By Byron Kaye and Paulina Duran
SYDNEY (Reuters) - Australian companies are likely to deliver smaller dividends in what is forecast to be the country's worst earnings season in a decade because of the coronavirus pandemic, with even firms that benefited from the upheaval expected to show caution.
Fund managers and analysts expect the corporate results season that begins this week to reveal an overall decline in profits of around one-fifth due to the abrupt shutdowns that followed the virus outbreak.
That's bad news for dividend payouts, which are closely watched in Australia, where around two million people, or 8% of the population, manage their own retirement income. Investing in stocks is popular, particularly given record low interest rates have made bonds and cash savings an unattractive alternative.
Even companies that are expected to have fared well during the pandemic, like supermarket duopoloy Coles Group Ltd (AX:COL) and Woolworths Group Ltd (AX:WOW), are expected to tread carefully given ongoing uncertainty.
"I still wouldn't expect a recovery in dividends at all this half," said Sean Sequeira, chief investment officer at Australian Eagle Asset Management. The majority of companies are reporting full year 2019/20 earnings, while others post quarterly earnings.

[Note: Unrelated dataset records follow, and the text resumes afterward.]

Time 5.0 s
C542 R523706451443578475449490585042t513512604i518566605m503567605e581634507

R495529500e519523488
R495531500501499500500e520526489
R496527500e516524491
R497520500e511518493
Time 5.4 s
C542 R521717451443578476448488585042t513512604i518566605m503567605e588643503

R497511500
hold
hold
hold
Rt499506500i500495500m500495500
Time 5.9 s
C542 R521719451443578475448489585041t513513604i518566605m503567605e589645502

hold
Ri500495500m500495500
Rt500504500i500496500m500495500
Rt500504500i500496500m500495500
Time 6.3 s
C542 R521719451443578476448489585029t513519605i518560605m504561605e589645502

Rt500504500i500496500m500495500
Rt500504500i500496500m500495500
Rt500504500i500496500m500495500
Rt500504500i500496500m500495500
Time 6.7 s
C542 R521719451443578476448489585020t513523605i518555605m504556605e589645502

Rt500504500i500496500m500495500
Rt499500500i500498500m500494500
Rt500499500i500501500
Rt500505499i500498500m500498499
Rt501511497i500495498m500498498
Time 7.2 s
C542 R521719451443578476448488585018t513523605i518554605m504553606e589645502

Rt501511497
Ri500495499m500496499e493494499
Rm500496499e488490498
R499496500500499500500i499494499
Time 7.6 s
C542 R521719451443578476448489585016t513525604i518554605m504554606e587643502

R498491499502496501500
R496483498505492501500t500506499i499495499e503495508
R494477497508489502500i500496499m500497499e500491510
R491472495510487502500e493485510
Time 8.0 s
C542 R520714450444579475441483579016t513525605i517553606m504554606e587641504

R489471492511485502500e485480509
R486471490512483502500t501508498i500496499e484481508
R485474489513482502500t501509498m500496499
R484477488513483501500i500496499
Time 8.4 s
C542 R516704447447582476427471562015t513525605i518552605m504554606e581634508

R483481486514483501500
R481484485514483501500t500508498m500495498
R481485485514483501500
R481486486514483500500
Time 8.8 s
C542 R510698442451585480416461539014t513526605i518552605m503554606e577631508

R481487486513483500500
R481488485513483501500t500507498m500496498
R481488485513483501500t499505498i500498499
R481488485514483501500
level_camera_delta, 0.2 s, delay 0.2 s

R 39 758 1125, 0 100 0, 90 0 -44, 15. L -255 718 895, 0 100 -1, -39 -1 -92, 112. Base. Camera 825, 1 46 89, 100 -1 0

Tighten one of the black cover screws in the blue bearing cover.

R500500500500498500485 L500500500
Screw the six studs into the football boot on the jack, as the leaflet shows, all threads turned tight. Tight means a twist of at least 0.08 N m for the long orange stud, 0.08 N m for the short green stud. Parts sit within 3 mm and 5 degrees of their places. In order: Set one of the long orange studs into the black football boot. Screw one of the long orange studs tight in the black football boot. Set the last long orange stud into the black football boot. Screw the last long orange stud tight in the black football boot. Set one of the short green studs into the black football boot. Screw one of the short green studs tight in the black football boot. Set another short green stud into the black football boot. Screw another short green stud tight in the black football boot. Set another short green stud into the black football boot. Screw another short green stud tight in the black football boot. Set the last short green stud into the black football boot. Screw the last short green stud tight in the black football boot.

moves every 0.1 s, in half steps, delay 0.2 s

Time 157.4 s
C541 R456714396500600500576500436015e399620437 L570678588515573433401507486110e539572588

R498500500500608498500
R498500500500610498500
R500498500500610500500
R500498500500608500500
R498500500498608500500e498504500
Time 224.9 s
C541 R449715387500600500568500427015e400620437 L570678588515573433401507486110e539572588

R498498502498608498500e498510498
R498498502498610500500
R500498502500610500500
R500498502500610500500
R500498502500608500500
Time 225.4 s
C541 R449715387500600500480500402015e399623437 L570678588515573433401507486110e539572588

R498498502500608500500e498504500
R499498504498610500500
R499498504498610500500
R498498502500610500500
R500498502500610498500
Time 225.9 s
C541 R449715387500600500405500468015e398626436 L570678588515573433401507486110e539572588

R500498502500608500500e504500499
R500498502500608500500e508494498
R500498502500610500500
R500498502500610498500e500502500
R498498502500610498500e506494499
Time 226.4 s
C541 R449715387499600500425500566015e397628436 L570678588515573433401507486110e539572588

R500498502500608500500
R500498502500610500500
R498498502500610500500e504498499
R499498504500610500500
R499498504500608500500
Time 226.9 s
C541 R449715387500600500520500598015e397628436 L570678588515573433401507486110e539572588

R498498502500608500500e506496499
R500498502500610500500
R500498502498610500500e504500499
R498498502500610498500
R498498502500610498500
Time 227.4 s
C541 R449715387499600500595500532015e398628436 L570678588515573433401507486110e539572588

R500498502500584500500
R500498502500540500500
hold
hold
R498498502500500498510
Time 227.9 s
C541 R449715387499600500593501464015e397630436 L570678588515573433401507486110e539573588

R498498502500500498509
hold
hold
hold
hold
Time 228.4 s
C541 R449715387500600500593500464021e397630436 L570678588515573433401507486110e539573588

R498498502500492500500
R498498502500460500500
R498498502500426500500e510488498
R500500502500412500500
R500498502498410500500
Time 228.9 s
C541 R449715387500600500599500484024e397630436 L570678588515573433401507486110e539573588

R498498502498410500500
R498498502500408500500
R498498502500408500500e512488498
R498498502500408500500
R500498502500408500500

"Most companies will tend to conserve their cash, and I think that that will be readily accepted by the market."
Regulators earlier this year asked banks, which account for about a third of the market's total dividends, to consider freezing payments due to the economic uncertainty.
They have since relaxed their guidance to say banks may now distribute up to 50% of their profit, and on Wednesday No. 1 lender Commonwealth Bank of Australia (AX:CBA) will set the pace when it reports earnings expected to be about 10% lower.
Westpac Banking (NYSE:WBK) Corporation (AX:WBC) and Australia and New Zealand Banking Group (AX:ANZ) are expected to announce the resumption of dividends after deferring payments in the first half - but at a lower rate.
"Banks are going to be dealing with bad and doubtful debts and defaulting mortgages for a sustained period," said Perpetual Ltd chief strategist Matt Sherwood, adding that banks likely did not have enough free capital to cover future losses.
Still, investors dependent on dividend income are pushing companies to pay out as much as they can, particularly retailers like Harvey Norman Holdings Ltd (AX:HVN) and JB Hi-Fi Ltd (AX:JBH), data operator Appen Limited (AX:APX), and telecoms and internet giant Telstra (AX:TSL), all of which have reported higher revenues since the pandemic broke.
Telstra is one of the country's most widely held companies, with more than 1 million shareholders.
"Some sectors of the economy have done very well during COVID ... and have reasonable cash flow positions and we would like to see some form of dividend being paid," said Will Baylis, a portfolio manager at Martin Currie.